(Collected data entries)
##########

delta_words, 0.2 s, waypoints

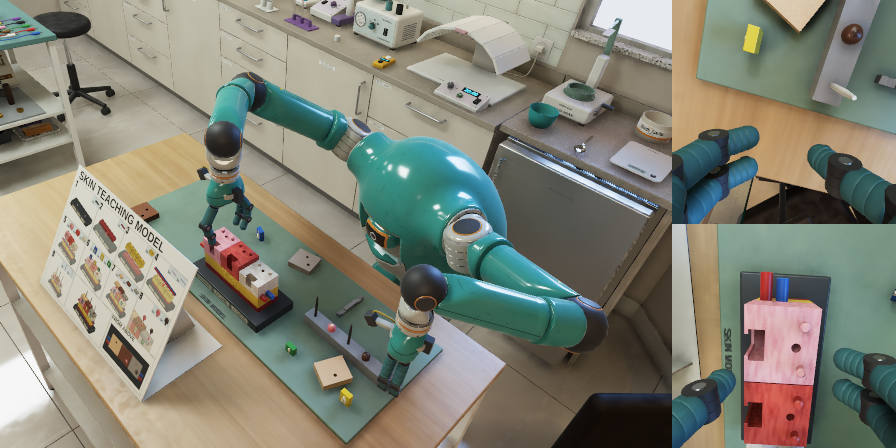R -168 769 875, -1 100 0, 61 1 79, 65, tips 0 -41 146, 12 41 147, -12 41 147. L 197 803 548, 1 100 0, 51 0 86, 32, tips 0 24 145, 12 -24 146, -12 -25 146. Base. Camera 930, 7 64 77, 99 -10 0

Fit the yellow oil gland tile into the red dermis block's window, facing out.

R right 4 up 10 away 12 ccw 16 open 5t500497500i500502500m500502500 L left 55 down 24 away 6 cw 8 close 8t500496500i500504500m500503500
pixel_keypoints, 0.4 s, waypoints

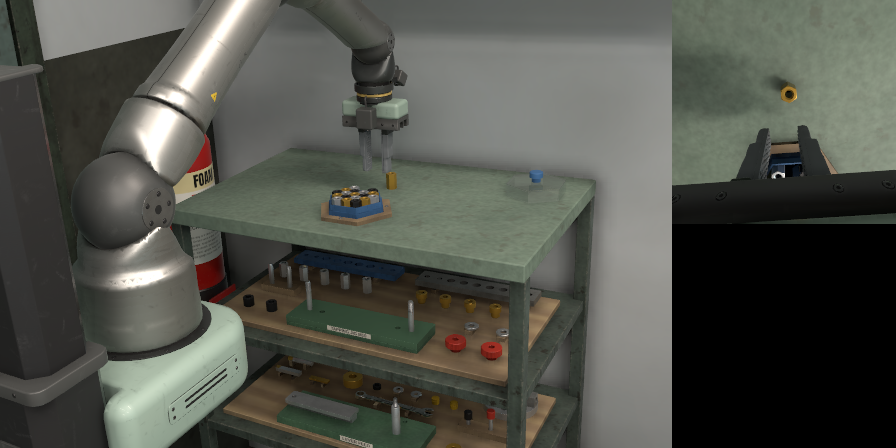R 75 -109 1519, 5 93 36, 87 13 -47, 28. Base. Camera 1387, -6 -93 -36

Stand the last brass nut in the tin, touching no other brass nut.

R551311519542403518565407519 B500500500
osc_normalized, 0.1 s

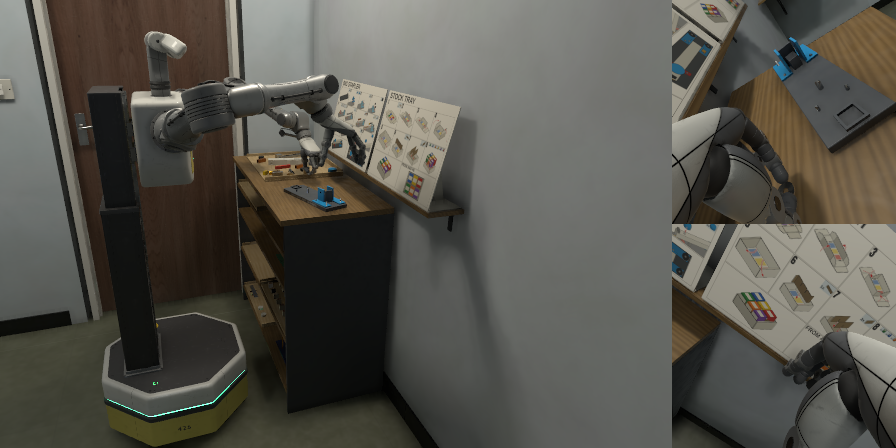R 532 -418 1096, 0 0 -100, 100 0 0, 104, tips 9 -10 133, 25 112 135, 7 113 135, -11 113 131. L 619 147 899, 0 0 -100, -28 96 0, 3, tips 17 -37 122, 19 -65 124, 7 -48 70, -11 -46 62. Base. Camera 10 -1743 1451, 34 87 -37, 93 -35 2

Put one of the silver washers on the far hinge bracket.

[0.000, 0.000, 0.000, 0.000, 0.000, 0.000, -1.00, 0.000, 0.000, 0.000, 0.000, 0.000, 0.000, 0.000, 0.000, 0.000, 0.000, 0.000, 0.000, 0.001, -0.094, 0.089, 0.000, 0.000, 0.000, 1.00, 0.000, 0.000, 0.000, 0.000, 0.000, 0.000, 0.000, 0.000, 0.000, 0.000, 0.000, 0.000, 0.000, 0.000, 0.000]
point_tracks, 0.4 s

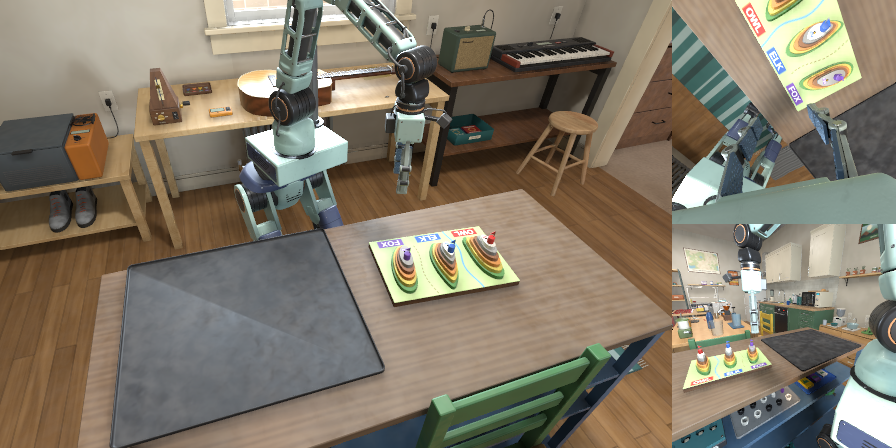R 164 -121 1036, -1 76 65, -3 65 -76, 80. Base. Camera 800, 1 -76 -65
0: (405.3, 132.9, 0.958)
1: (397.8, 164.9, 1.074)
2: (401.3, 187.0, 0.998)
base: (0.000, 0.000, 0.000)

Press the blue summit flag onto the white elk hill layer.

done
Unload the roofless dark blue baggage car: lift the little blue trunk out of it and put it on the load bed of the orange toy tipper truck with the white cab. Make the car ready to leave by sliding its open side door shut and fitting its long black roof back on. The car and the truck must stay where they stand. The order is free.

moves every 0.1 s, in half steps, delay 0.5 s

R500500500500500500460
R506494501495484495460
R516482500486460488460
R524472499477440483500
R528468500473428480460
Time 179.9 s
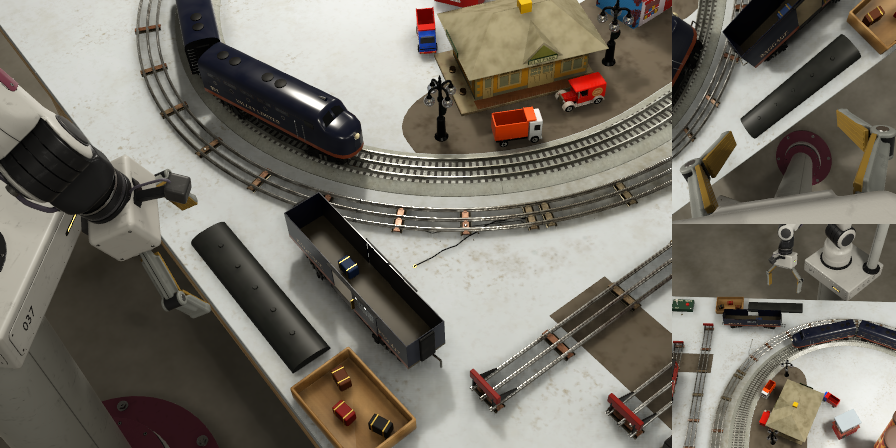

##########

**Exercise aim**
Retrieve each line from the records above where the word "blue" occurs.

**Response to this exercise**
Press the blue summit flag onto the white elk hill layer.
Unload the roofless dark blue baggage car: lift the little blue trunk out of it and put it on the load bed of the orange toy tipper truck with the white cab. Make the car ready to leave by sliding its open side door shut and fitting its long black roof back on. The car and the truck must stay where they stand. The order is free.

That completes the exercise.